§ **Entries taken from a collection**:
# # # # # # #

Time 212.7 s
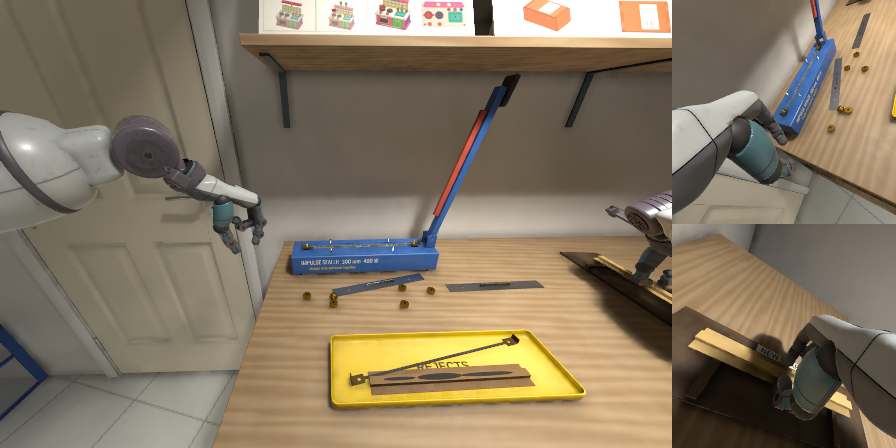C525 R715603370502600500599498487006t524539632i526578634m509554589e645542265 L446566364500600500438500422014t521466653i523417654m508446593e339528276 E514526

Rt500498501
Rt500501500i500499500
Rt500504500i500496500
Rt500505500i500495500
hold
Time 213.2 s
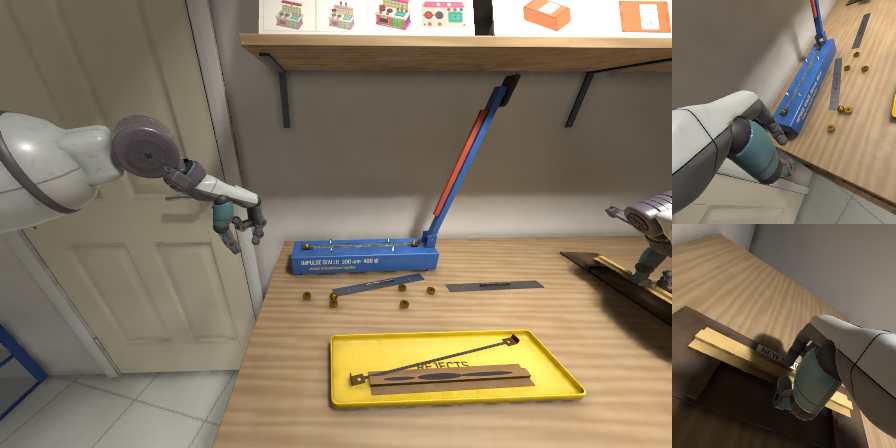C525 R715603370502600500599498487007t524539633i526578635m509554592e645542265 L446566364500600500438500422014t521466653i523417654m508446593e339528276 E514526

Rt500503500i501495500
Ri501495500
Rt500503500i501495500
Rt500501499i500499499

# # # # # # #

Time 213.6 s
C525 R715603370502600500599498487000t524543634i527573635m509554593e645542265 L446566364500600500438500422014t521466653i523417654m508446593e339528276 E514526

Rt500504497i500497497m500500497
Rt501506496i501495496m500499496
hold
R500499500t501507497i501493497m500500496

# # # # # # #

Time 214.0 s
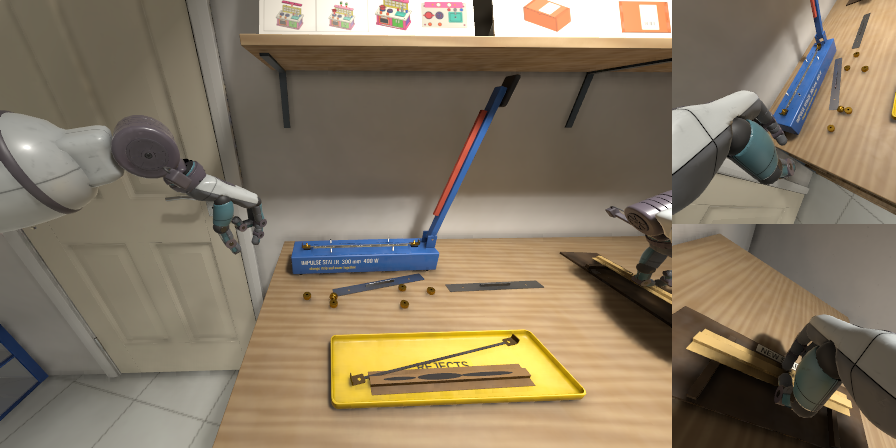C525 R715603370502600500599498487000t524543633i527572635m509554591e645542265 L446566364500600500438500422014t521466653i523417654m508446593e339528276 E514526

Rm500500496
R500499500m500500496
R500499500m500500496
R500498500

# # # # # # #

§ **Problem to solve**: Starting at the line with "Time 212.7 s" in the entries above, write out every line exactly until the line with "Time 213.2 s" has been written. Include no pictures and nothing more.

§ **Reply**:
Time 212.7 s
C525 R715603370502600500599498487006t524539632i526578634m509554589e645542265 L446566364500600500438500422014t521466653i523417654m508446593e339528276 E514526

Rt500498501
Rt500501500i500499500
Rt500504500i500496500
Rt500505500i500495500
hold
Time 213.2 s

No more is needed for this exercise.